04 — Four Tools three read · one write

What the LLM can call.

Tools are intentionally narrow. Each one does exactly one thing, returns a JSON-shaped result, and is composable with the others.

ToolPurposeSide effects
lookup_userResolve a UPN to a user record — department, manager, group memberships, account status. Always the first call.None
check_group_accessRead the group's policy (auto-on-join, manager-approval, compliance-approval, elevated-approval) and whether the user is already a member.None
search_kbToken-set scoring against title + tags + summary. Returns top articles. Used to answer self-service questions before considering a group change.None
request_accessPOST to Microsoft Graph's /groups/{id}/members/$ref. Only callable after the policy engine has returned auto_fulfill.Mutates Graph
05 — Try it offline demo · no Azure required

Clone, run, chat.

The default mode is offline — deterministic router, fixture data, no API keys. Switch to Azure OpenAI + live Microsoft Graph with two env vars.

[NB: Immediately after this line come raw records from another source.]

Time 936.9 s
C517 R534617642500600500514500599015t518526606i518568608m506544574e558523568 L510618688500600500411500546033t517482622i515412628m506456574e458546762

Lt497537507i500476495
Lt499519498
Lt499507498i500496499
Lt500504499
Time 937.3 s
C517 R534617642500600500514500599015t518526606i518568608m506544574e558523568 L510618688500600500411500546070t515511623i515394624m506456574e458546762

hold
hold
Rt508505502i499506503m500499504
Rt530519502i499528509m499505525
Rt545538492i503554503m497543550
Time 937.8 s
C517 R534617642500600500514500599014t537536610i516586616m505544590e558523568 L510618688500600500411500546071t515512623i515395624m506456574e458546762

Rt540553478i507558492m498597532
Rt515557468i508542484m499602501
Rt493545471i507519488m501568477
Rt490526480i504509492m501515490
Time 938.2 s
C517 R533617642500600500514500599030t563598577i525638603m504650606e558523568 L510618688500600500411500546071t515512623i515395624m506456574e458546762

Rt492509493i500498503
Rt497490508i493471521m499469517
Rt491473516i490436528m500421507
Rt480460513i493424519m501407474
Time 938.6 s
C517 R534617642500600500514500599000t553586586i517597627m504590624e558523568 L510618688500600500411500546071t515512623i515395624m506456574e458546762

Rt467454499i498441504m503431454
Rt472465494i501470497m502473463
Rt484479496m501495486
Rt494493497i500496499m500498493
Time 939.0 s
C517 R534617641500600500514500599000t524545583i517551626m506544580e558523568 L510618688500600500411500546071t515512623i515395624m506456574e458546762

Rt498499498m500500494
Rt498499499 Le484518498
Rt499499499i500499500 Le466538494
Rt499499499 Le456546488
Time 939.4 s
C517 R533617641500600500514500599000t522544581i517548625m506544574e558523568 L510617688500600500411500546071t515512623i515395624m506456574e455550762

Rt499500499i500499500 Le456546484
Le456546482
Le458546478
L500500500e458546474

offline · fixture data [ FAST PATH ]
$ git clone https://github.com/iambrucedavis/it-support-copilot
$ cd it-support-copilot
$ python3 -m venv .venv && source .venv/bin/activate
$ pip install -r requirements.txt

# REPL mode — pick a user, ask questions
$ python scripts/demo_chat.py --user bryan.jenkins@contoso.com

# Replay a committed transcript
$ python scripts/demo_chat.py --replay examples/conversations/vpn-self-serve.transcript.json
live · Azure OpenAI + Microsoft Graph [ PRODUCTION PATH ]
$ export GRAPH_MODE=live
$ export COPILOT_MODE=azure
$ export AZURE_OPENAI_ENDPOINT=https://your-aoi.openai.azure.com
$ export AZURE_OPENAI_API_KEY=...
$ az login                                                # or service principal env vars

$ uvicorn copilot_agent.server:app --port 8000           # /api/messages = Bot Framework webhook

Full Teams deployment (Bot Service registration, Container Apps, managed identity, Bicep templates) is documented in deploy/README.md. Sized for a low-volume internal pilot, scales to thousands of users by adjusting Container App replicas.